Here is the situation as of July 2026, with confidence levels made explicit.

  • Recognized as known issues: Both court repetition and stalled have multiple open issues in Anthropic's official repository, and the court repetition carries the area:model and bug labels.
  • 🟡 No confirmed permanent fix: As of writing, there is no official fix we can definitively say "resolved it." Version updates may improve it, so keep Claude Code on the latest version.
  • 🟡 Cause is state- and environment-dependent: Multiple factors are involved — long sessions, large context, connection quality — and no single reproduction procedure has been identified.
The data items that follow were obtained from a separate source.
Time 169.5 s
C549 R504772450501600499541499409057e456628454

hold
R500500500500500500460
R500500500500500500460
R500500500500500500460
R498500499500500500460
* The situation may change. For the latest, check the Claude Code issue list and the official error reference.

FAQ

Q1. Does "court" mean anything?

No. It is "repetition (degeneration)," where the language model fixates on the same output — it just happens that this time the fixation landed on the token "court." It can also be a different word or a run of symbols. It is not a problem with your prompt or your data.

Q2. When "Response stalled mid-stream" appears, is the output so far lost?

No. As the message says, "the response above may be incomplete" — that is all; whatever was streamed up to that point remains. The last few sentences or a tool call may be missing, so just re-issue instructions from where it left off.

Q3. Will retrying fix it right away?

In mild cases it can, but retrying in the same session tends to make it recur, because the model imitates the broken output (the repetition) that came right before. If you miss twice, don't push it — switching to a new session is the reliable move.

Q4. Will /compact fix it?

It is unreliable. Because /compact summarizes the context and carries the state over, the cause of the repetition can remain. If you want to reset the state, /clear or a new session is more reliable.

Q5. Is this the same bug as the "court/invoke tag leak" article?

They are related but different. This article is the repetition + stream-stall type where "court loops infinitely and finally halts as stalled." The tag-leak type is "a few court or raw invoke tags leak out and the tool call misfires"; for details, see the separate article.

Q6. As a developer, how do I fundamentally prevent it?

Three things are effective: set a read timeout on streaming, cut off abnormal repetition with repetition detection, and on a partway ending, retry without keeping the broken output in the history. A max_tokens cap also prevents billing and time from running away.

Q7. When is it most likely to happen?

The odds rise with long, multi-day continuous sessions; heavy contexts of hundreds of thousands up to roughly a million tokens; long prose generation right before a tool call; unstable connections over cross-border, home, or tmux links; and long-output tasks. Keeping it short with one task = one session is good prevention.